The input and output size of the module are both 256 × 256 × 3. The kernel sizes of all convolution and deconvolution are set to 3 × 3 and the downsample layers are set to 2 × 2.The resolutions of feature maps are equal inthe same convolution layer.

https://doi.org/10.1371/journal.pone.0265564.g002

Due to the different positions and angles of the camera, the forms and sizes of objects are significantly different. Recently, the HDC network can successfully tackle the multi-scale feature extraction task to benefit from the spatial feature information of things. At the same time, the detailed spatial information tends to lose partly due to the downsampling of the U-Net structure. To improve the representative capacity of the whole model, first, the proposed network can extract multi-scale spatial information; second, it can make up for the detailed information loss because of the downsampling operation. Therefore, we add the HDC network starting from the second downsampling layer of the U-Net to capture the features as detailed as possible. The previous study shows that the convolution before first downsampling will not cause loss to feature data.

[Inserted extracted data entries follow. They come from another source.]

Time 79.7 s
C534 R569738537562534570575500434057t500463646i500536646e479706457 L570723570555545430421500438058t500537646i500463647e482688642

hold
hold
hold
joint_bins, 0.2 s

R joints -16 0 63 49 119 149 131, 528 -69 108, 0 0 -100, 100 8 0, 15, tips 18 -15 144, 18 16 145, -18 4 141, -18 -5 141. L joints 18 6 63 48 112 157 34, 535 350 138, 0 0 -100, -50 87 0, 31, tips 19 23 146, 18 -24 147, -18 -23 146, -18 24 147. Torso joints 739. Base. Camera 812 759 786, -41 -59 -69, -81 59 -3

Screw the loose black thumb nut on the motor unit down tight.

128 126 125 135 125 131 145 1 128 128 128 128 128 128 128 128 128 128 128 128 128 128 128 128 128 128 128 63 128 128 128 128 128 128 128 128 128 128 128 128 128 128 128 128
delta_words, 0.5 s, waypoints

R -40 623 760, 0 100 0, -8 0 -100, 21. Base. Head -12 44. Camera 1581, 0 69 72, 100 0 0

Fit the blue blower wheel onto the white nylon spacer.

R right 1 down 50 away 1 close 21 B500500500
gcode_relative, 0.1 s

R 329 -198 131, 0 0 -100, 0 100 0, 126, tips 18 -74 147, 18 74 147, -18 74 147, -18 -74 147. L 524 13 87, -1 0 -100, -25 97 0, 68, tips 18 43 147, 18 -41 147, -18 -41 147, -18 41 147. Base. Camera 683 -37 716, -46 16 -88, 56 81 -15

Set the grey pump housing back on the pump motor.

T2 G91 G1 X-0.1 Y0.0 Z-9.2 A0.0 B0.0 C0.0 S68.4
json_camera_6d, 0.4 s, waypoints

The structure of HDC is presented in Fig 3. The input feature data are sent into three different model streams. These streams can obtain different receptive field sizes and extract multi-scale features using a set of dilated convolution with varying dilation rates. To the best of our knowledge, a low dilation rate seems suitable for capturing features of small objects, while a high dilation rate is fit for big things. Finally, the feature maps from each stream are concatenated with the input feature data for comprehensively considering multi-scale spatial features information.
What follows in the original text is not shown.